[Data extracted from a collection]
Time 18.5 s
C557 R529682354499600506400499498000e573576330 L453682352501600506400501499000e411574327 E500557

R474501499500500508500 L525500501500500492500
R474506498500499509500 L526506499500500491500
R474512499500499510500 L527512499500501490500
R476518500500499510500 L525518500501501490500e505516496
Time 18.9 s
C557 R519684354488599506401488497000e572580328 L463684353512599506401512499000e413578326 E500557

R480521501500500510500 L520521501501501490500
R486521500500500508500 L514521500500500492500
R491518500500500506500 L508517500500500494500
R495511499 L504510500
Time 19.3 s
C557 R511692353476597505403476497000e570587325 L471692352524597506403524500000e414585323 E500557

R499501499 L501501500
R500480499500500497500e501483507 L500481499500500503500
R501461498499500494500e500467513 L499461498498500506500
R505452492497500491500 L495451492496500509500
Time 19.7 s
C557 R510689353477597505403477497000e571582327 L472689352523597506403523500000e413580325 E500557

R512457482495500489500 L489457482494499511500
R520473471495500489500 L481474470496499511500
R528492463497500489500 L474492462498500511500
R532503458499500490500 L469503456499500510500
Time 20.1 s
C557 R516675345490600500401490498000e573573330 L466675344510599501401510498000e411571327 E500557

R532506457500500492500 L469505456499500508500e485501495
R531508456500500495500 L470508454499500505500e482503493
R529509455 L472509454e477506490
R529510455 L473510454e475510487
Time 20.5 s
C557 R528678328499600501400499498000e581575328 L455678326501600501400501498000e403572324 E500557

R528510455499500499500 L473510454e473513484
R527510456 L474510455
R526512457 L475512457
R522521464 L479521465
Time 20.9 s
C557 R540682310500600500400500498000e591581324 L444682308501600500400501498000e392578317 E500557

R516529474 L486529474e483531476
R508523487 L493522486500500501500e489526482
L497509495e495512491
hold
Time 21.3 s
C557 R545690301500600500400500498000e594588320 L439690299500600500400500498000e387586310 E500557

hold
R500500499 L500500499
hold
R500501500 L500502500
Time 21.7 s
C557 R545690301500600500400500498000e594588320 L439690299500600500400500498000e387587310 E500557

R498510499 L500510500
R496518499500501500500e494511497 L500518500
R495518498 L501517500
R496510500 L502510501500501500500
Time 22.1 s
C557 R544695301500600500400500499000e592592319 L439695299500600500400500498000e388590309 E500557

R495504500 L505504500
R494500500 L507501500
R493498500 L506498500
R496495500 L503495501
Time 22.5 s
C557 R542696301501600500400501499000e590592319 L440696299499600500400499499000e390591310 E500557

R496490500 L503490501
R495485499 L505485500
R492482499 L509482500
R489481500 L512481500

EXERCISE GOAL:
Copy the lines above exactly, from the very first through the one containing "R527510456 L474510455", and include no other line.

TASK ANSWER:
Time 18.5 s
C557 R529682354499600506400499498000e573576330 L453682352501600506400501499000e411574327 E500557

R474501499500500508500 L525500501500500492500
R474506498500499509500 L526506499500500491500
R474512499500499510500 L527512499500501490500
R476518500500499510500 L525518500501501490500e505516496
Time 18.9 s
C557 R519684354488599506401488497000e572580328 L463684353512599506401512499000e413578326 E500557

R480521501500500510500 L520521501501501490500
R486521500500500508500 L514521500500500492500
R491518500500500506500 L508517500500500494500
R495511499 L504510500
Time 19.3 s
C557 R511692353476597505403476497000e570587325 L471692352524597506403524500000e414585323 E500557

R499501499 L501501500
R500480499500500497500e501483507 L500481499500500503500
R501461498499500494500e500467513 L499461498498500506500
R505452492497500491500 L495451492496500509500
Time 19.7 s
C557 R510689353477597505403477497000e571582327 L472689352523597506403523500000e413580325 E500557

R512457482495500489500 L489457482494499511500
R520473471495500489500 L481474470496499511500
R528492463497500489500 L474492462498500511500
R532503458499500490500 L469503456499500510500
Time 20.1 s
C557 R516675345490600500401490498000e573573330 L466675344510599501401510498000e411571327 E500557

R532506457500500492500 L469505456499500508500e485501495
R531508456500500495500 L470508454499500505500e482503493
R529509455 L472509454e477506490
R529510455 L473510454e475510487
Time 20.5 s
C557 R528678328499600501400499498000e581575328 L455678326501600501400501498000e403572324 E500557

R528510455499500499500 L473510454e473513484
R527510456 L474510455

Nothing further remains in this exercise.